Наконец через два часа обсуждения мы разрабатываем проект императорского указа: вводится прогрессивный налог на пахотную землю, монастырские владения облагаются налогом на общих основаниях. Бунге за неделю должен разработать схему создания крестьянских комитетов, в обязанность которых вменяется отслеживание взаимоотношений в части оплаты и продолжительности рабочего дня в сельском хозяйстве. Вышнеградский должен представить обсчёт прибыли государства от всего этого и рассчитать: какую долю прибыли мы можем потратить на помощь крестьянам без ущерба для себя…
— Благодарю вас, господа! — Я пожимаю руки всем присутствующим и провожаю их до дверей.
У самой двери я чуть-чуть придерживаю Васильчикова. Понимающе кивнув, тот замедляет шаг:
— Государь?..
— Вот что, Сергей… Предупреди своих сотрудников, что после крупных землевладельцев очень скоро наступит очередь оптовых хлеботорговцев, спекулянтов-перекупщиков и деревенских кулаков. Будем потрошить. Скорее всего — всех. Пусть твои парни подготовятся.
Вроде бы ушедший вперёд Димыч, явно услышав мою последнюю фразу, резко разворачивается и подходит ко мне.
— Ваше императорское величество, прошу о немедленной приватной аудиенции! — максимально официальным тоном говорит граф Рукавишников.
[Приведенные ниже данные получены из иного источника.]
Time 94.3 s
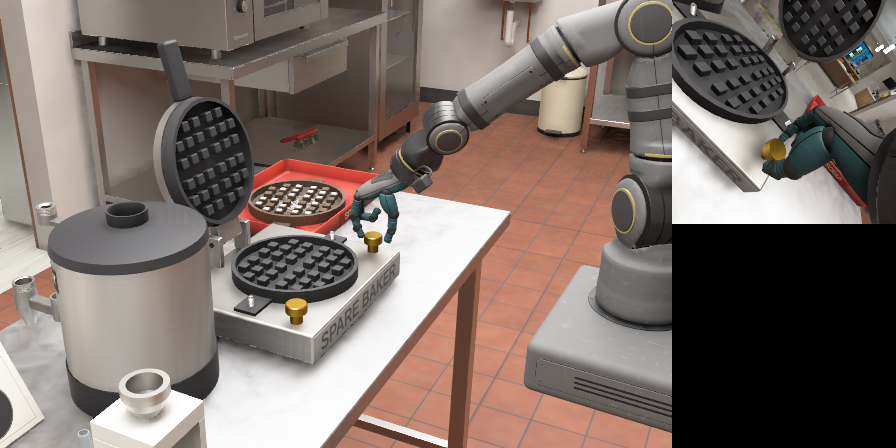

— Прошу вас, светлейший граф! — тоже официально отвечаю я, пропуская Димыча в кабинет. — Серж, больше не задерживаю! Ступай! Помни, что я тебе сказал!
Когда мы остаёмся вдвоём, Димыч буквально взрывается:
— Да ты соображаешь, что творишь, твоё велико?!! Кулак ведь — основа фермерских хозяйств! Это ж готовый фермер! Ты крепких хозяев в Сибирь погонишь?!! — прямо-таки кипит праведным негодованием Димка. — Нечего сказать, хорошо ты к крестьянам относишься…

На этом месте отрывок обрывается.